En oposición con esta mirada, Castel sostiene que en las sociedades actuales la exposición al riesgo es desigual, como también son desiguales los recursos que dispone cada individuo para protegerse. Tomando distancia de la “inflación” de la noción de riesgo –a partir de la cual los miedos afloran por doquier– que ha llevado a sentar las bases diagnósticas para una “sociedad del riesgo” (Beck 1998) y una “cultura del riesgo” (Giddens 1994), Castel sostiene una concepción diferencialista de los riesgos y de las políticas para combatirlos. Postula la necesidad de distinguir y caracterizar cada riesgo de acuerdo a su especificidad, así como definir los modos más adecuados para afrontarlos. “Por ejemplo, la desocupación es hoy un riesgo en el mundo del trabajo, así como el calentamiento del planeta es un riesgo que amenaza con destruir los equilibrios ecológicos. Pero se ve bien que la desocupación y el calentamiento global no se combaten con los mismos medios” (Castel 2013: 33). De acuerdo con este autor, el riesgo es una construcción colectiva que surge en referencia a la actuación del Estado y de sus instituciones.

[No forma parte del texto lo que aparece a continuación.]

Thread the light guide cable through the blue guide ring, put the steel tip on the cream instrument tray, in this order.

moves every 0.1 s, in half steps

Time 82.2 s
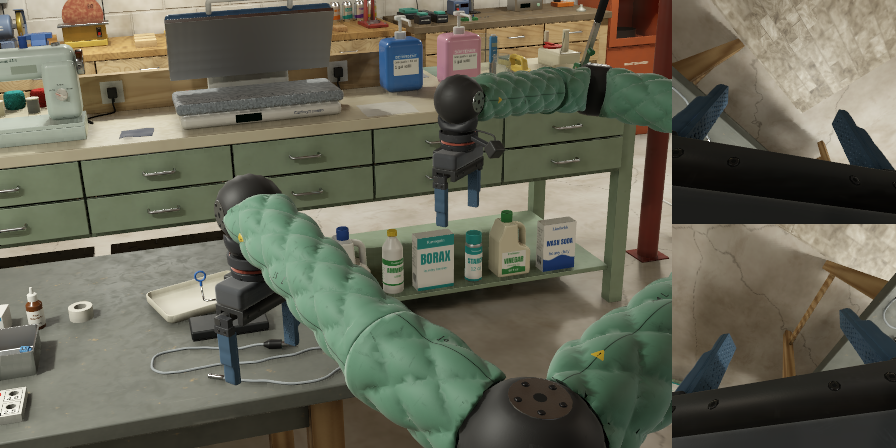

A diferencia de Beck y Giddens, para Castel el riesgo no es una condición inherente al sujeto ni tampoco un elemento intrínseco a la “modernidad tardía”, sino más bien una configuración histórica (relativa) que surge en referencia al sistema de protección que normativamente genera una sociedad en un periodo dado (Castel 2004). Según este sociólogo francés, es menester deconstruir las concepciones globalizantes del riesgo, deshaciendo la amalgama que frecuentemente opera entre diversos tipos de ellos (desde el desempleo a una enfermedad, pasando por un ataque informático, el endeudamiento o el cambio climático). Tal entrelazamiento y confusión de riesgos “lleva a adicionar el conjunto de los miedos que esos distintos tipos de riesgos suscitan. El resultado es una pintura de la sociedad en la cual estamos sitiados desde todas partes por toda clase de riesgos, sumergidos por los riesgos, y en consecuencia reducidos a la impotencia frente a ellos” (Castel 2013: 40).
Junto al riesgo y la incertidumbre, la problematización de la precariedad ha ganado espacio en las discusiones de las Ciencias Sociales durante las últimas décadas. La etimología moderna del término refiere “aquello cuya duración y solidez no está asegurada, sino que se halla unido a lo inestable e incierto, a aquello que es corto, fugaz o fugitivo, así como a lo que es delicado y frágil” (Cingolani 2014: 49). Teniendo en cuenta la reconfiguración del lugar del trabajo en los procesos de “desmoronamiento” de la “sociedad salarial”, no sorprende que muchas de las lecturas existentes acerca de la precariedad/precarización se estructuren en función de las tensiones entre la disminución de la calidad de las condiciones de trabajo y de la calidad de vida en las sociedades en “metamorfosis” (Castel 1997).
En esta dirección, Castel (2007) refiere a le precariat como un “no empleo” de masas, es decir, la institucionalización de una situación global de deterioro de la norma de empleo, al tiempo que Appay y Jefferys (2009) vinculan la precarización no ya a los procesos periféricos, sino a la institucionalización de la inestabilidad económica y social en contextos de transformaciones regresivas del trabajo y la protección social.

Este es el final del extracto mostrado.